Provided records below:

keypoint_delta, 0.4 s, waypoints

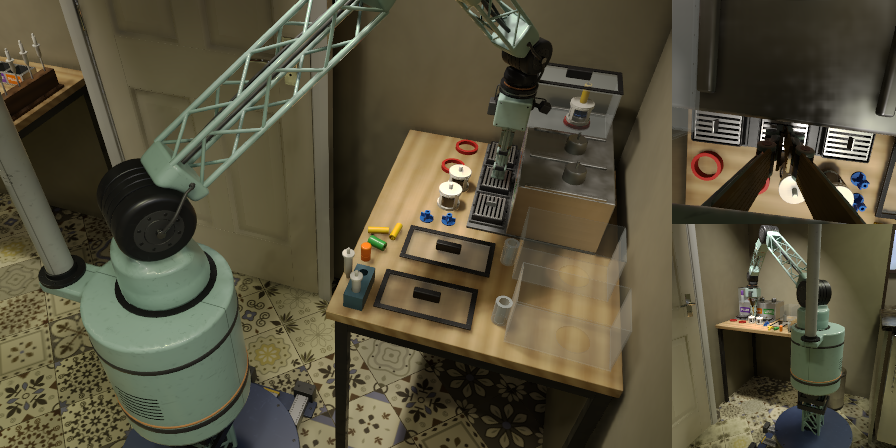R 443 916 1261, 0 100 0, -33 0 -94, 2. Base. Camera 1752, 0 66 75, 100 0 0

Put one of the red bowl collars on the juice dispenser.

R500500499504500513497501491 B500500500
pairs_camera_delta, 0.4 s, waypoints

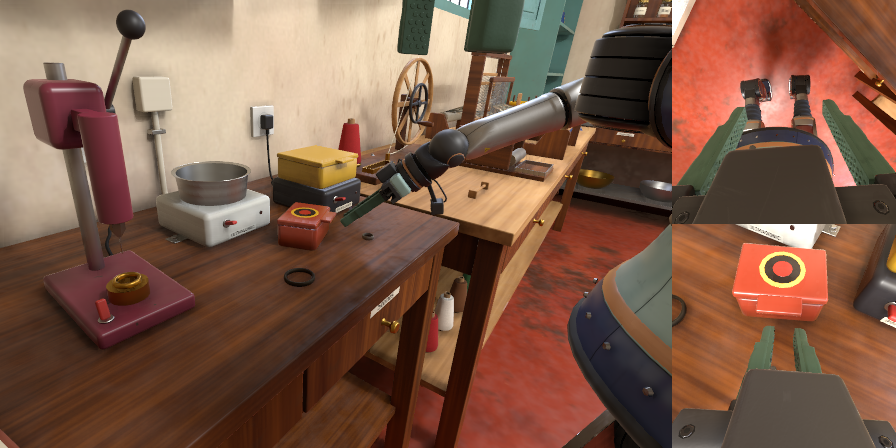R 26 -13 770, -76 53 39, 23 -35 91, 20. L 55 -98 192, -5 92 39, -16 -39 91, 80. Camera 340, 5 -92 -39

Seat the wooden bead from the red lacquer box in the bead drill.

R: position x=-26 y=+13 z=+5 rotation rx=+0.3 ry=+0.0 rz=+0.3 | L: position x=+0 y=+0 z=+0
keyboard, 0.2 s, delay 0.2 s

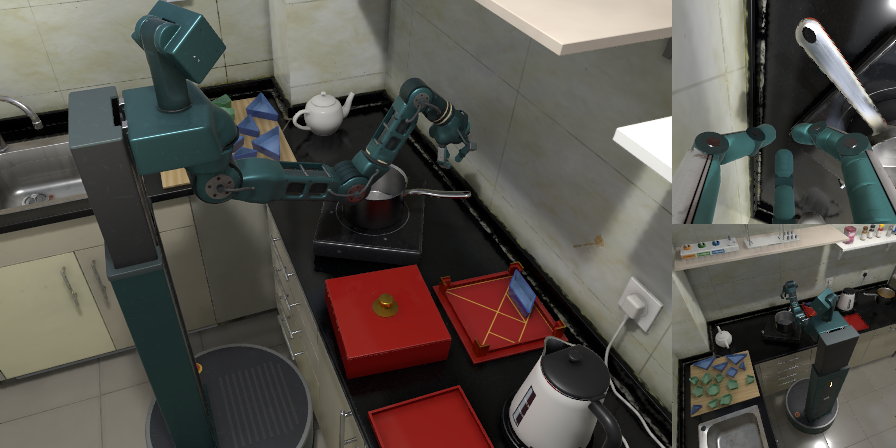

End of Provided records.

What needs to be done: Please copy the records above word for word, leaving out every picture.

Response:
keypoint_delta, 0.4 s, waypoints

R 443 916 1261, 0 100 0, -33 0 -94, 2. Base. Camera 1752, 0 66 75, 100 0 0

Put one of the red bowl collars on the juice dispenser.

R500500499504500513497501491 B500500500
pairs_camera_delta, 0.4 s, waypoints

R 26 -13 770, -76 53 39, 23 -35 91, 20. L 55 -98 192, -5 92 39, -16 -39 91, 80. Camera 340, 5 -92 -39

Seat the wooden bead from the red lacquer box in the bead drill.

R: position x=-26 y=+13 z=+5 rotation rx=+0.3 ry=+0.0 rz=+0.3 | L: position x=+0 y=+0 z=+0
keyboard, 0.2 s, delay 0.2 s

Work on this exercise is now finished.